Emerging growth company ☐
If an emerging growth company, indicate by check mark if the registrant has elected not to use the extended transition period for complying with any new or revised financial accounting standards provided pursuant to Section 13(a) of the Exchange Act. ☐
Item 5.02 | Departure of Directors or Certain Officers; Election of Directors; Appointment of Certain Officers; Compensatory Arrangements of Certain Officers. |
On January 5, 2021, Cushman & Wakefield plc (the “Company”) announced that it appointed Neil Johnston to serve as its Chief Financial Officer effective February 28, 2021. Mr. Johnston will replace Duncan Palmer, the Company’s current Chief Financial Officer, upon Mr. Palmer’s previously announced retirement. From January 18, 2021 to February 28, 2021, Mr. Johnston will serve as a consultant to the Company.
Mr. Johnston previously served as Executive Vice President and Chief Financial Officer at Presidio, Inc. from January 2018 to December 2020. Mr. Johnston served as Executive Vice President and Chief Financial Officer of Cox Automotive from June 2015 until December 2017. Before working for Cox Automotive, Mr. Johnston served as Executive Vice President of Strategy and Digital Innovation at Cox Media Group (CMG). Prior to holding that position, he served as Chief Financial Officer of CMG from 2009 to 2012. Mr. Johnston was the CFO of Cox Radio from 2000 until 2009, and he began his career with Cox Enterprises in 1996, serving in various financial and business development roles. Prior to joining Cox, Mr. Johnston worked for Coca-Cola Enterprises, Inc. and Deloitte and Touche, LLP.

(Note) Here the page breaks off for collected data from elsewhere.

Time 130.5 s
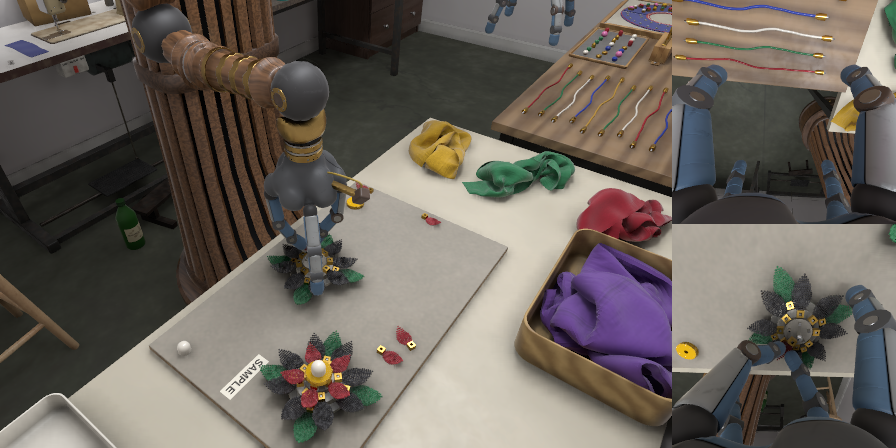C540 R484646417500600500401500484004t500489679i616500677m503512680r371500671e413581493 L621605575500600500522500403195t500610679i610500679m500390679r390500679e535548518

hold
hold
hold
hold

There are no related person transactions (within the meaning of Item 404(a) of Regulation S-K promulgated by the Securities and Exchange Commission) between Mr. Johnston and the Company. In connection with Mr. Johnston’s appointment as Chief Financial Officer, the Company has entered into a customary offer letter with Mr. Johnston which will provide for an annual base salary of $600,000. Mr. Johnston will be eligible for an annual cash incentive award based upon achievement of financial and personal goals as determined by the Company’s board of directors. Mr. Johnston’s target annual bonus amount will be $600,000, which amount may be increased to up to 200% of the target in the event of extraordinary financial and personal results. The offer letter provides that Mr. Johnston’s bonus for 2021 will not be less than $600,000. Mr. Johnston will also receive a sign-on bonus of $250,000 payable in October of 2021 and subject to his continued employment through such date. In addition, Mr. Johnston will be eligible to receive long-term equity incentive grants with a fair value of $2,200,000, subject to such terms and conditions as may be determined by the Company’s board of directors. In the event Mr. Johnston’s employment is terminated by the Company without cause, he will be entitled to payment of twelve month’s salary plus a prorated annual cash incentive award, subject to Company performance. Mr. Johnston will be subject to customary confidentiality restrictions and a non-solicitation covenant which will apply during the period of his employment and for 12 months thereafter. Mr. Johnston has also entered into a consulting services agreement with the Company, pursuant to which Mr. Johnston will serve as a consultant to the Company from January 18, 2021 until he becomes Chief Financial Officer on February 28, 2021. The consulting agreement provides for Mr. Johnston to receive compensation at an annual rate of $600,000, prorated according to the amount of time Mr. Johnston serves as a consultant.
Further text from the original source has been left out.